Naked Science Forum
General Science => General Science => Topic started by: rmolnav on 13/09/2017 10:54:34

Following question was sent in 2010, which I´ve seen a few days ago.
"Why (is) a pendulum is affected by gravity and a mass on a spring is not?"
That question was basically wrong, because the oscillatory movement of an object hanging from a spring is the result both of gravity (constant weight always acting downwards), and the oscillatory upward tension of the spring ...
Unless spring own weight were insignificant (relative to the mass of the object), that weight should also be taken into consideration to get an accurate movement equation.
A reasonable question should rather be the one of current "subject".
Any comments?

Are you saying answers to original question were wrong?
I would have expected ansers to the original question to address the point you raise.

Thank you.
I say that the very question was erroneous. And there were just a few answers, most not realizing that fact ... :
https://www.thenakedscientists.com/forum/index.php?topic=35444.0

I believe that the massonaspring problem is usually set up in the horizontal plane, so there is no change in gravitational potential energy associated with spring oscillation. (in the simplest case, this assumes a perfectly rigid spring orthogonal to the axis of the spring or a frictionless surface along which the mass slides)
For a vertical system gravity would seem to be an essential part of the problem.

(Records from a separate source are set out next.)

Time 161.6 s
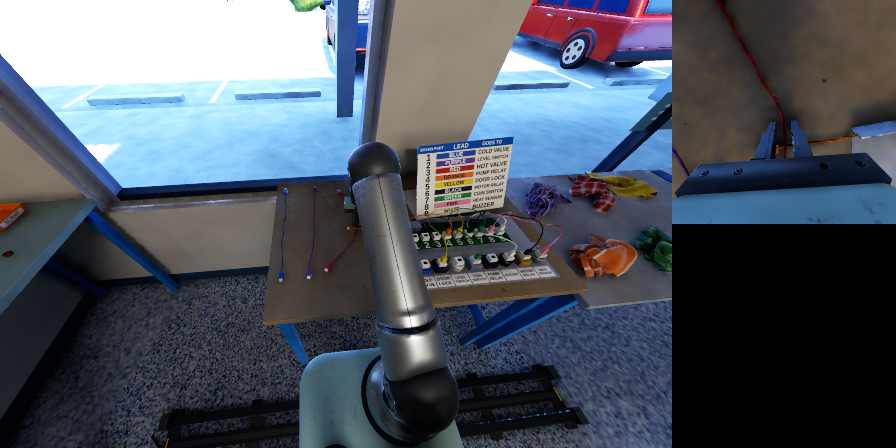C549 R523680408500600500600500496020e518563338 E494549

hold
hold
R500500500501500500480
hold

Unless spring own weight were insignificant (relative to the mass of the object), that weight should also be taken into consideration to get an accurate movement equation.
A reasonable question should rather be the one of current "subject".
Any comments?
Although that is true and the weight of the spring would affect the period, I think the original question is valid. The OP is asking why the period of oscillation of a spring/mass system is unaffected by gravity whereas a pendulum period changes with gravity.
I don't think the question was answered properly

For a large pendulum, perhaps 10m long, the force of gravity does not change significantly over the height change. So the mass is subjected to an approximately constant force towards the center of the Earth. The motion is sinusoidal.*
For a large spring, perhaps 10m long, the spring will extend until the weight of the spring matches the force from the extension of the spring. If you now set this mass vibrating vertically, with the same amplitude as the pendulum, the spring force will vary significantly as the spring gets longer and shorter. So this vertical motion will be very different from a sine wave.
* Note that motion of a pendulum is only sinusoidal for small angles. Beyond this, some nonsinusoidal terms become significant.

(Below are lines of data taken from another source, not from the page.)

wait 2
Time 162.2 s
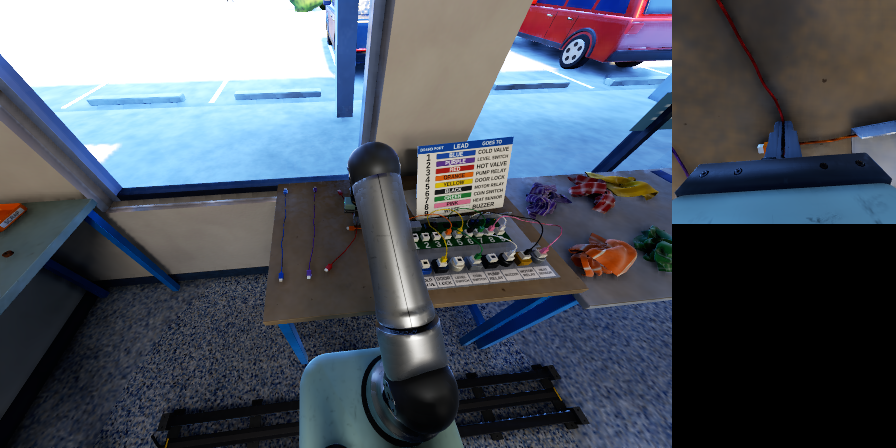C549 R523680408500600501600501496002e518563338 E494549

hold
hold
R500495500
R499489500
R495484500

For a large spring, perhaps 10m long, the spring will extend until the weight of the spring matches the force from the extension of the spring. If you now set this mass vibrating vertically, with the same amplitude as the pendulum, the spring force will vary significantly as the spring gets longer and shorter. So this vertical motion will be very different from a sine wave.
While that's true I don't think it is what the original OP https://www.thenakedscientists.com/forum/index.php?topic=35444.0 (https://www.thenakedscientists.com/forum/index.php?topic=35444.0) was asking.
Most explanations of spring/mass assume perfect spring or small oscillation so there is no variation of k with extension.
For a pendulum the restoring force is mg (vector) so if you keep the length and mass constant but change g by taking the pendulum to the top of a mountain then the period will change. However, for a spring the restoring force is spring constant x displacement from equilibrium so g doesn't play a part and for a perfect spring/small oscillation the period is the same whether horizontal, vertical or for all values of g. That I think is what was puzzling the original OP.

#3
In that case of movement somehow obliged to be horizontal, it´s clear what you say. Or, considering forces, as gravity would be perpendicular to the movement , it would not produce any acceleration of the mass ...
But real surfaces are not completely frictionless. There would be some negative acceleration, proportional to mass weight, small effect of gravity.
In any case, the comparison and question would be rather absurd, as far as I can ee.

#4
If original question meant "not affected by g acceleration changes", instead of just " not affected by gravity", perhaps it was not answered properly because it was not understood that way.
In that case, I would say that pendulum tangential acceleration, for a given weight, changes only due to a geometrical reason: tangential component of the oscillating mass weight changes sinusoidally. As weight changes with g, so do tangential accelerations
But in the mass/vertical spring case, two opposite forces affect the movement of the mass: downwards, its constant weight; and upwards, the tension of the spring, proportional to its relative stretch. And if g acceleration changes, BOTH forces change in same proportion, and actual mass acceleration changes same way as in first case with different g ...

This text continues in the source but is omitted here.